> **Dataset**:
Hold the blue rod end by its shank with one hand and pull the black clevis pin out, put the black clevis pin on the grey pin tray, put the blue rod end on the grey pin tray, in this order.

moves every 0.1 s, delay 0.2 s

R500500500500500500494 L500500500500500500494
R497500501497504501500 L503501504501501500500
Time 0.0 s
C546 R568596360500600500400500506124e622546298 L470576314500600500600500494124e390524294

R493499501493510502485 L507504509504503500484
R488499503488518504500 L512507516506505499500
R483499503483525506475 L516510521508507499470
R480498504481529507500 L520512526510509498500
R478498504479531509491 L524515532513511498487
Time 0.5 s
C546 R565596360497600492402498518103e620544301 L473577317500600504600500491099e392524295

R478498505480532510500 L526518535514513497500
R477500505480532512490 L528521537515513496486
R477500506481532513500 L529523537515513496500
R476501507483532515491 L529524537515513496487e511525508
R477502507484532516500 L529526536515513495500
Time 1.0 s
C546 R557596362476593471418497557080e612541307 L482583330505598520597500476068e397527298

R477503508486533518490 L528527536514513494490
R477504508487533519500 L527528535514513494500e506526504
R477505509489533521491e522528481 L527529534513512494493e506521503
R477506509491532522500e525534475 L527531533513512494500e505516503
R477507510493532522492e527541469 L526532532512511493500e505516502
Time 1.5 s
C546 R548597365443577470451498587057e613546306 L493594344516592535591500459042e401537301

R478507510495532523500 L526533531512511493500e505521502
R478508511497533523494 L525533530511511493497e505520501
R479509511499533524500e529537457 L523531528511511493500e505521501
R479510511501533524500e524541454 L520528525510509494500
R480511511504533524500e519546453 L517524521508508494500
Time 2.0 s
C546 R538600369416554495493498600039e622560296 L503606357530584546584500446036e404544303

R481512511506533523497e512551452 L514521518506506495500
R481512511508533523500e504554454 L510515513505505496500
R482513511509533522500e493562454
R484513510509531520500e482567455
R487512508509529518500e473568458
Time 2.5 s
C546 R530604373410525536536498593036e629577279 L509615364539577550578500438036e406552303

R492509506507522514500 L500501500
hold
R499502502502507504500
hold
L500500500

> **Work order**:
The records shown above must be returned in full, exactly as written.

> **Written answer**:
Hold the blue rod end by its shank with one hand and pull the black clevis pin out, put the black clevis pin on the grey pin tray, put the blue rod end on the grey pin tray, in this order.

moves every 0.1 s, delay 0.2 s

R500500500500500500494 L500500500500500500494
R497500501497504501500 L503501504501501500500
Time 0.0 s
C546 R568596360500600500400500506124e622546298 L470576314500600500600500494124e390524294

R493499501493510502485 L507504509504503500484
R488499503488518504500 L512507516506505499500
R483499503483525506475 L516510521508507499470
R480498504481529507500 L520512526510509498500
R478498504479531509491 L524515532513511498487
Time 0.5 s
C546 R565596360497600492402498518103e620544301 L473577317500600504600500491099e392524295

R478498505480532510500 L526518535514513497500
R477500505480532512490 L528521537515513496486
R477500506481532513500 L529523537515513496500
R476501507483532515491 L529524537515513496487e511525508
R477502507484532516500 L529526536515513495500
Time 1.0 s
C546 R557596362476593471418497557080e612541307 L482583330505598520597500476068e397527298

R477503508486533518490 L528527536514513494490
R477504508487533519500 L527528535514513494500e506526504
R477505509489533521491e522528481 L527529534513512494493e506521503
R477506509491532522500e525534475 L527531533513512494500e505516503
R477507510493532522492e527541469 L526532532512511493500e505516502
Time 1.5 s
C546 R548597365443577470451498587057e613546306 L493594344516592535591500459042e401537301

R478507510495532523500 L526533531512511493500e505521502
R478508511497533523494 L525533530511511493497e505520501
R479509511499533524500e529537457 L523531528511511493500e505521501
R479510511501533524500e524541454 L520528525510509494500
R480511511504533524500e519546453 L517524521508508494500
Time 2.0 s
C546 R538600369416554495493498600039e622560296 L503606357530584546584500446036e404544303

R481512511506533523497e512551452 L514521518506506495500
R481512511508533523500e504554454 L510515513505505496500
R482513511509533522500e493562454
R484513510509531520500e482567455
R487512508509529518500e473568458
Time 2.5 s
C546 R530604373410525536536498593036e629577279 L509615364539577550578500438036e406552303

R492509506507522514500 L500501500
hold
R499502502502507504500
hold
L500500500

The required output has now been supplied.